Elle estime que les attestations produites, qui ne respectent pas les prescriptions de l’article 202 du code de procédure civile, émanent des proches de M. [W] [Z], ne font que rapporter les propos de ce dernier et sont dénuées d’objectivité.
Par ailleurs, elle considère qu’elle n’avait aucune conscience du danger allégué dans la mesure où M. [W] [Z] ne lui a jamais fait part de difficultés professionnelles, d’une surcharge de travail ou d’une situation de stress, et ce, même pendant les phases de remplacement, alors même qu’il était en lien régulier avec l’équipe de direction, étant précisé que les visites médicales ont constaté une aptitude sans état de stress ni risque particulier pour la santé du salarié. Elle souligne qu’elle n’était pas informée de son refus de soins à l’issue de son premier malaise et qu’aucun élément n’est versé pour affirmer, comme le fait le tribunal, que cette situation était due aux contraintes professionnelles, à la conscience professionnelle, à la pression et au stress. Elle rappelle que sans arrêt de travail, il ne pouvait pas y avoir de déclaration d’accident du travail et qu’elle ne disposait d’aucune information médicale sur ce premier malaise.
De plus, elle indique avoir procédé rapidement à des recrutements de personnel pour remplacer le manager de [29], l’intérim étant réalisé par un ancien manager de la société, et un manager étant recruté dès le 8 octobre 2018. Elle estime que le risque craint par la responsable RH ne s’est donc pas réalisé, étant précisé que M. [W] [Z] a bénéficié de trois semaines de congés payés en août 2018, aucune réduction de ces derniers n’ayant été envisagée par la direction.
Elle soutient donc qu’en l’absence de surmenage établi, elle ne pouvait avoir conscience du risque pour son salarié d’être victime d’un AVC.
En tout état de cause, elle conteste tout manquement à son obligation de sécurité. Elle indique que suite aux mails de sa responsable RH de juin et juillet 2018, elle a procédé à des recrutements de personnels et elle a également veillé à ce que M. [W] [Z] bénéficie de ses congés d’été. Elle précise que ce dernier a également bénéficié d’un suivi médical tous les deux ans conformément aux préconisations du document unique d’évaluation des risques.

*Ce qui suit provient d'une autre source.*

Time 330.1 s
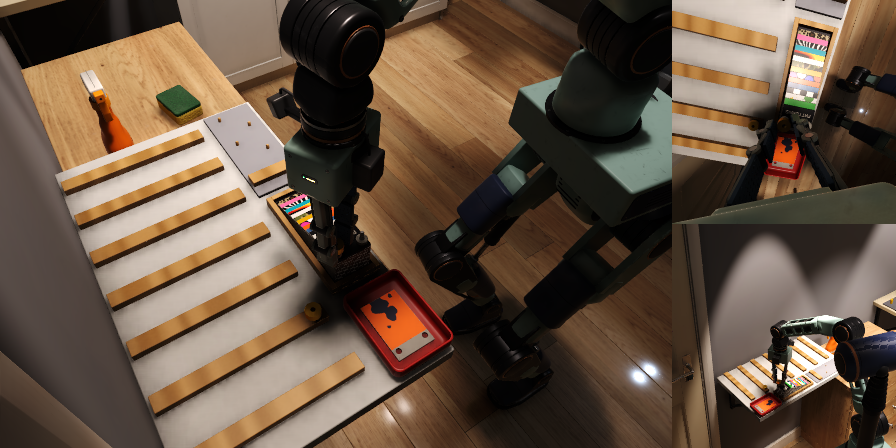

Monsieur [W] [Z], par ses conclusions d’intimée notifiées par RPVA le 31 mars 2025, déposées le 1er avril 2025 et reprises à l’audience demande à la cour de :
— confirmer le jugement entrepris,
— condamner la Société [21] à lui verser la somme de 2 000 € au titre de l’article 700 du code de procédure civile.
Monsieur [W] [Z] invoque à titre principal la faute inexcusable de droit et expose qu’il avait échangé avec son supérieur hiérarchique sur la surcharge de travail dont il faisait l’objet, information relayée à deux reprises par sa directrice RH qui était très inquiète de sa situation.
Sur la faute inexcusable prouvée, M. [W] [Z] souligne que jusqu’à présent la Société [21] n’a jamais contesté la matérialité de l’accident du travail au motif de l’existence d’un état pathologique préexistant et n’avait d’ailleurs émis aucune réserve. Il rappelle les termes du certificat médical initial et que l’accident a eu lieu pendant un déplacement professionnel. Sur ce point, il conteste les conclusions tirées par son employeur du rapport d’expertise et souligne que l’expert ne remet pas en cause l’existence de l’AVC, en rappelant qu’il n’avait aucun état antérieur.
Sur l’origine de l’AVC, il conteste également la littérature médicale choisie par l’employeur et indique que de nombreux sites d’informations médicales citent le stress parmi les facteurs de risques de survenance d’un AVC, le tabagisme ou l’hypertension ne permettant pas d’exclure le rôle causal du stress.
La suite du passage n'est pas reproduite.